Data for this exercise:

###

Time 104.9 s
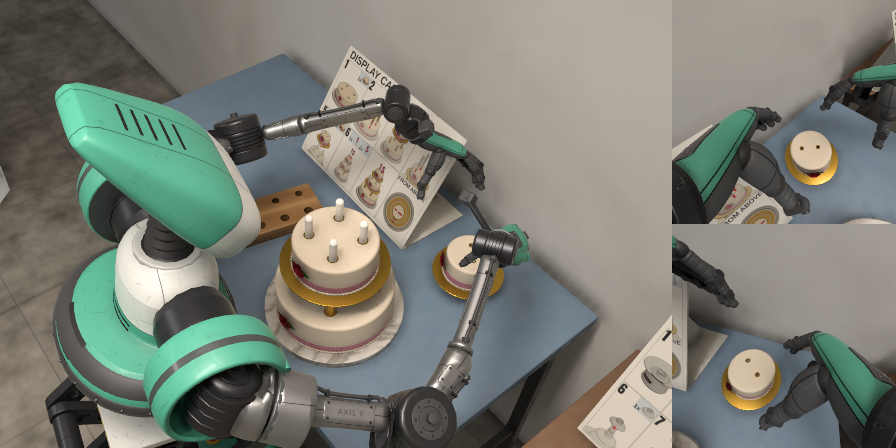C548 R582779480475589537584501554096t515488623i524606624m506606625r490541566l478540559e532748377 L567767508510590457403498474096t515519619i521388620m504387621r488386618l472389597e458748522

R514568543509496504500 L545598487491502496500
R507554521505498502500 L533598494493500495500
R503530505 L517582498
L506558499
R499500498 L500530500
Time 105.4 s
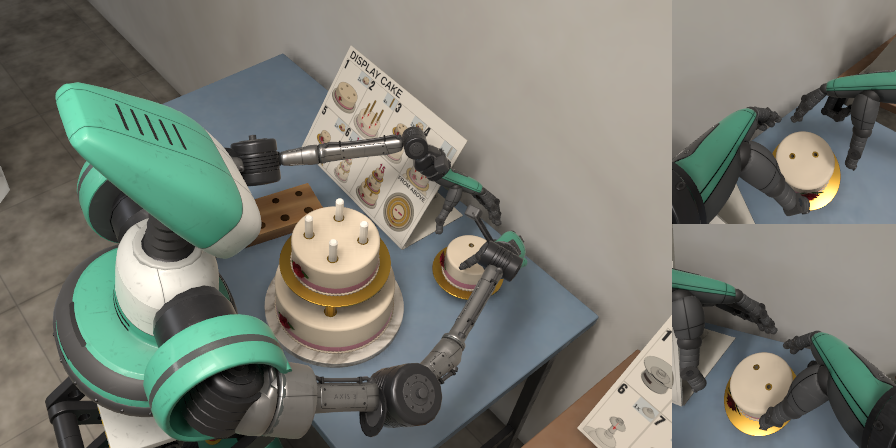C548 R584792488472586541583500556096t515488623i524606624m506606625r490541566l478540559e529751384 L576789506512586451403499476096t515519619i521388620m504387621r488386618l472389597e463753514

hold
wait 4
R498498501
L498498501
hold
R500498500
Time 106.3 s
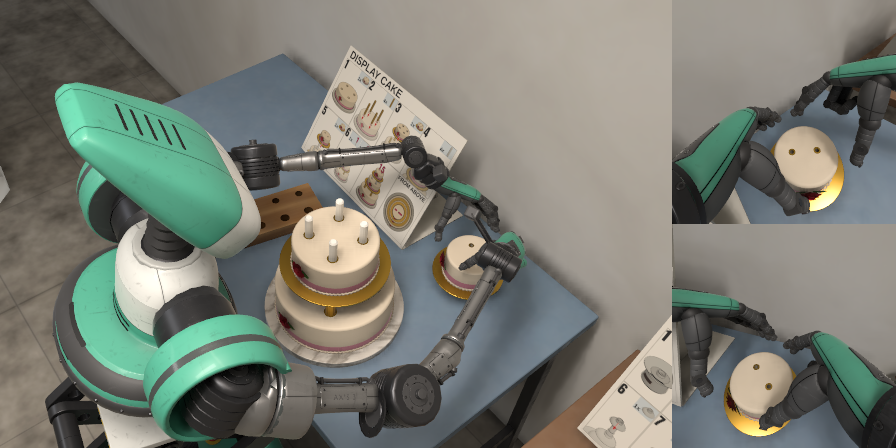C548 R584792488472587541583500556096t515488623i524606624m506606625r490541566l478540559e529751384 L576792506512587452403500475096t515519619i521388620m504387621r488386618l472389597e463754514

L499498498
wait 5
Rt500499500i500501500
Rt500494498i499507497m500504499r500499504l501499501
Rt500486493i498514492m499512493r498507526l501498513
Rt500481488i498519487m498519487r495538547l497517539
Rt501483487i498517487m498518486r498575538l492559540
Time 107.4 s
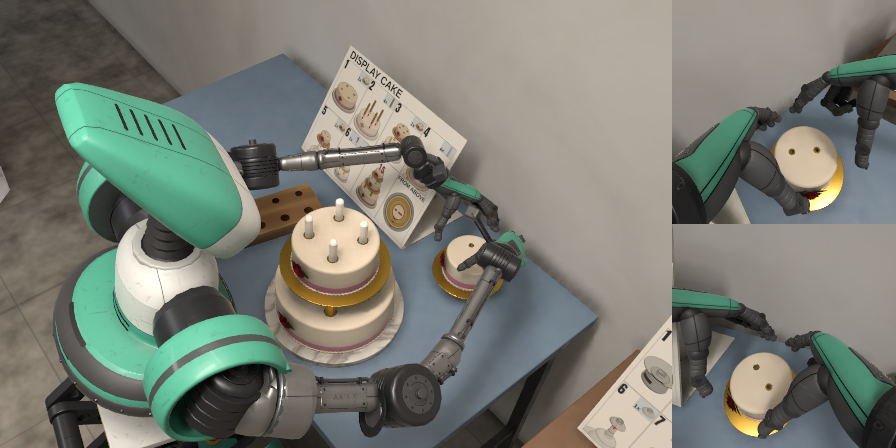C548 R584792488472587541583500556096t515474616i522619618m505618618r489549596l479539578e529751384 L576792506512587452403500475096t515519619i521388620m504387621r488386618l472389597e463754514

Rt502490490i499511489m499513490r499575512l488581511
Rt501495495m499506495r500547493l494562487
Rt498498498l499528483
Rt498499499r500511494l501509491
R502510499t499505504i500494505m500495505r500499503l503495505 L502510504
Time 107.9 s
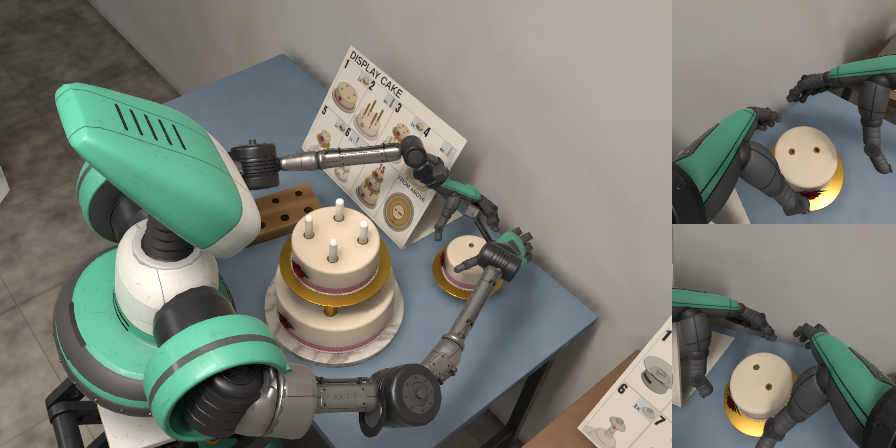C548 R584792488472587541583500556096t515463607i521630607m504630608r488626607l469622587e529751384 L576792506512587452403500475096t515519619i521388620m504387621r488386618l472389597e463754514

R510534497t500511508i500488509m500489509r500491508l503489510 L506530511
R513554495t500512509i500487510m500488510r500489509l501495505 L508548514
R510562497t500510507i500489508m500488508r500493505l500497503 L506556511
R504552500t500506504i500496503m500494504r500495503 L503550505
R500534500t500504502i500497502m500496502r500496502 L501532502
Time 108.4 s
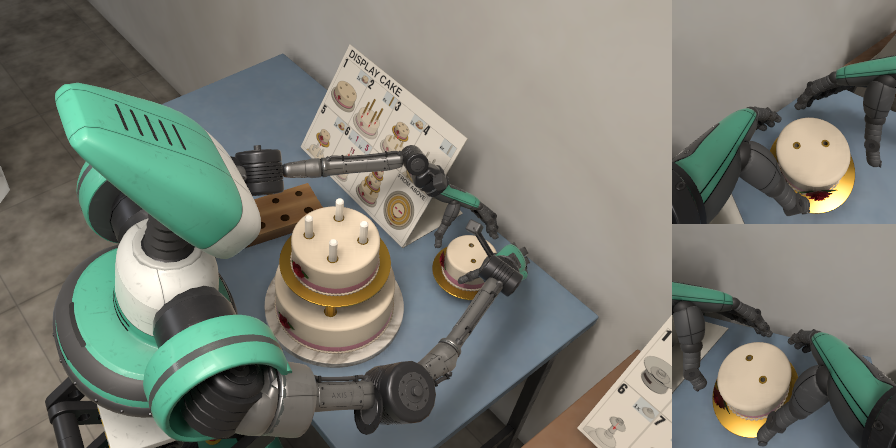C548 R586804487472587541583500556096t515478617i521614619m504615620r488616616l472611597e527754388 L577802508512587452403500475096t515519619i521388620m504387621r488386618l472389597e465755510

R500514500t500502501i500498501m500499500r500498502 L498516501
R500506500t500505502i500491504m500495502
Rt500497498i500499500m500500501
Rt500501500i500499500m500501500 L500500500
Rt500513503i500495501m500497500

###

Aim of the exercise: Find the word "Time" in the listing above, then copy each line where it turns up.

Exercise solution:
Time 104.9 s
Time 105.4 s
Time 106.3 s
Time 107.4 s
Time 107.9 s
Time 108.4 s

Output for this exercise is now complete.